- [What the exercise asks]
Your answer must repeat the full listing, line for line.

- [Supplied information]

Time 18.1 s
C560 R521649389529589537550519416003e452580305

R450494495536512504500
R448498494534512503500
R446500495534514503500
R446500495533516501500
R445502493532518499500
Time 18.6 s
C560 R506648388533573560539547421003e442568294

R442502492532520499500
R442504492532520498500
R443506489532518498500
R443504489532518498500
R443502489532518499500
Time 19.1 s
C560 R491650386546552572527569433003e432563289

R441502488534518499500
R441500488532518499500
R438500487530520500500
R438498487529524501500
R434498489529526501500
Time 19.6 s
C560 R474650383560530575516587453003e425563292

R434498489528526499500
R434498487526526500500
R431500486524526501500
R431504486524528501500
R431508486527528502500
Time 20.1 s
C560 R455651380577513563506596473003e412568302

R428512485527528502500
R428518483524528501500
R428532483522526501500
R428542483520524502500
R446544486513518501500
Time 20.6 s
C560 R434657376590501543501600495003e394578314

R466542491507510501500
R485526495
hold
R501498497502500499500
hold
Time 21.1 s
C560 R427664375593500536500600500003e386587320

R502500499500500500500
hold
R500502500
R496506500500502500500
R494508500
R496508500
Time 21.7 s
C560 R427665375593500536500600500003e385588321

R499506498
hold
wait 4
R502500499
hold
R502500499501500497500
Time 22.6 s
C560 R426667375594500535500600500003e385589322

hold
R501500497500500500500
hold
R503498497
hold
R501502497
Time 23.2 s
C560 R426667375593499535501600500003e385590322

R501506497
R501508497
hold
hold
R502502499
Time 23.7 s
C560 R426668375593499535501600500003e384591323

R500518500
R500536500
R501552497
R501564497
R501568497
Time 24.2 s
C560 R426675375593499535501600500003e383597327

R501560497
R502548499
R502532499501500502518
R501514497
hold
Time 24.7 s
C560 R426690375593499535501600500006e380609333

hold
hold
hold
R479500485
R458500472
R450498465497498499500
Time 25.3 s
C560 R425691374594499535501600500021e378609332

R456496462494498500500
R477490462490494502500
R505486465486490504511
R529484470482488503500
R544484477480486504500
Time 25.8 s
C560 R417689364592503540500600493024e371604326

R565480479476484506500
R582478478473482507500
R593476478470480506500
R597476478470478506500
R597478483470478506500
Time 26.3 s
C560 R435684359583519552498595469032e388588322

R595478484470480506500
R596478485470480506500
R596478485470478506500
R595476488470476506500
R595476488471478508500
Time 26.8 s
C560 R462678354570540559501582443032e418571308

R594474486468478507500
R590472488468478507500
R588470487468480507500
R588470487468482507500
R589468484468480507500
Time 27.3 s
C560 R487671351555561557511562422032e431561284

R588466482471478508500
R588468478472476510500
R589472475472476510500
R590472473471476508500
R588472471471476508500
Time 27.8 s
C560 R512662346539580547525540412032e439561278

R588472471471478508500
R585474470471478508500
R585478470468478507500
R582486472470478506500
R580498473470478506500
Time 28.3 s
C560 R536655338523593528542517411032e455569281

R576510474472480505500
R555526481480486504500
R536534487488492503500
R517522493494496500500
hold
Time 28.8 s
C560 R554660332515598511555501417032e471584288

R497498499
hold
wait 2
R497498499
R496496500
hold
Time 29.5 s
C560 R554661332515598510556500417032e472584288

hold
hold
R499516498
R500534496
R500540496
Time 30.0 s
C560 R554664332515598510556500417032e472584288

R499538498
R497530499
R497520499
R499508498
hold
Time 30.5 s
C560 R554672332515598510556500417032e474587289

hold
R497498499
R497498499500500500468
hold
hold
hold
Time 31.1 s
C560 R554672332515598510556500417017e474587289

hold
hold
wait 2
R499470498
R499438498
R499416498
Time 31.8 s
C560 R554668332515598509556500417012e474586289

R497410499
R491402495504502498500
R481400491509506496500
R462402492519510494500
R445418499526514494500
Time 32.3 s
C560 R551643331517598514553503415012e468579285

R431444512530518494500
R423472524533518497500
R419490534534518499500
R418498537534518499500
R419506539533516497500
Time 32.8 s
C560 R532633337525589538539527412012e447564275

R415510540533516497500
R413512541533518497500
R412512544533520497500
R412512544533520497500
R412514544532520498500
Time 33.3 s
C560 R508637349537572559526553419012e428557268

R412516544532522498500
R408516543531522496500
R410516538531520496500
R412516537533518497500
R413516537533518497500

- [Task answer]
Time 18.1 s
C560 R521649389529589537550519416003e452580305

R450494495536512504500
R448498494534512503500
R446500495534514503500
R446500495533516501500
R445502493532518499500
Time 18.6 s
C560 R506648388533573560539547421003e442568294

R442502492532520499500
R442504492532520498500
R443506489532518498500
R443504489532518498500
R443502489532518499500
Time 19.1 s
C560 R491650386546552572527569433003e432563289

R441502488534518499500
R441500488532518499500
R438500487530520500500
R438498487529524501500
R434498489529526501500
Time 19.6 s
C560 R474650383560530575516587453003e425563292

R434498489528526499500
R434498487526526500500
R431500486524526501500
R431504486524528501500
R431508486527528502500
Time 20.1 s
C560 R455651380577513563506596473003e412568302

R428512485527528502500
R428518483524528501500
R428532483522526501500
R428542483520524502500
R446544486513518501500
Time 20.6 s
C560 R434657376590501543501600495003e394578314

R466542491507510501500
R485526495
hold
R501498497502500499500
hold
Time 21.1 s
C560 R427664375593500536500600500003e386587320

R502500499500500500500
hold
R500502500
R496506500500502500500
R494508500
R496508500
Time 21.7 s
C560 R427665375593500536500600500003e385588321

R499506498
hold
wait 4
R502500499
hold
R502500499501500497500
Time 22.6 s
C560 R426667375594500535500600500003e385589322

hold
R501500497500500500500
hold
R503498497
hold
R501502497
Time 23.2 s
C560 R426667375593499535501600500003e385590322

R501506497
R501508497
hold
hold
R502502499
Time 23.7 s
C560 R426668375593499535501600500003e384591323

R500518500
R500536500
R501552497
R501564497
R501568497
Time 24.2 s
C560 R426675375593499535501600500003e383597327

R501560497
R502548499
R502532499501500502518
R501514497
hold
Time 24.7 s
C560 R426690375593499535501600500006e380609333

hold
hold
hold
R479500485
R458500472
R450498465497498499500
Time 25.3 s
C560 R425691374594499535501600500021e378609332

R456496462494498500500
R477490462490494502500
R505486465486490504511
R529484470482488503500
R544484477480486504500
Time 25.8 s
C560 R417689364592503540500600493024e371604326

R565480479476484506500
R582478478473482507500
R593476478470480506500
R597476478470478506500
R597478483470478506500
Time 26.3 s
C560 R435684359583519552498595469032e388588322

R595478484470480506500
R596478485470480506500
R596478485470478506500
R595476488470476506500
R595476488471478508500
Time 26.8 s
C560 R462678354570540559501582443032e418571308

R594474486468478507500
R590472488468478507500
R588470487468480507500
R588470487468482507500
R589468484468480507500
Time 27.3 s
C560 R487671351555561557511562422032e431561284

R588466482471478508500
R588468478472476510500
R589472475472476510500
R590472473471476508500
R588472471471476508500
Time 27.8 s
C560 R512662346539580547525540412032e439561278

R588472471471478508500
R585474470471478508500
R585478470468478507500
R582486472470478506500
R580498473470478506500
Time 28.3 s
C560 R536655338523593528542517411032e455569281

R576510474472480505500
R555526481480486504500
R536534487488492503500
R517522493494496500500
hold
Time 28.8 s
C560 R554660332515598511555501417032e471584288

R497498499
hold
wait 2
R497498499
R496496500
hold
Time 29.5 s
C560 R554661332515598510556500417032e472584288

hold
hold
R499516498
R500534496
R500540496
Time 30.0 s
C560 R554664332515598510556500417032e472584288

R499538498
R497530499
R497520499
R499508498
hold
Time 30.5 s
C560 R554672332515598510556500417032e474587289

hold
R497498499
R497498499500500500468
hold
hold
hold
Time 31.1 s
C560 R554672332515598510556500417017e474587289

hold
hold
wait 2
R499470498
R499438498
R499416498
Time 31.8 s
C560 R554668332515598509556500417012e474586289

R497410499
R491402495504502498500
R481400491509506496500
R462402492519510494500
R445418499526514494500
Time 32.3 s
C560 R551643331517598514553503415012e468579285

R431444512530518494500
R423472524533518497500
R419490534534518499500
R418498537534518499500
R419506539533516497500
Time 32.8 s
C560 R532633337525589538539527412012e447564275

R415510540533516497500
R413512541533518497500
R412512544533520497500
R412512544533520497500
R412514544532520498500
Time 33.3 s
C560 R508637349537572559526553419012e428557268

R412516544532522498500
R408516543531522496500
R410516538531520496500
R412516537533518497500
R413516537533518497500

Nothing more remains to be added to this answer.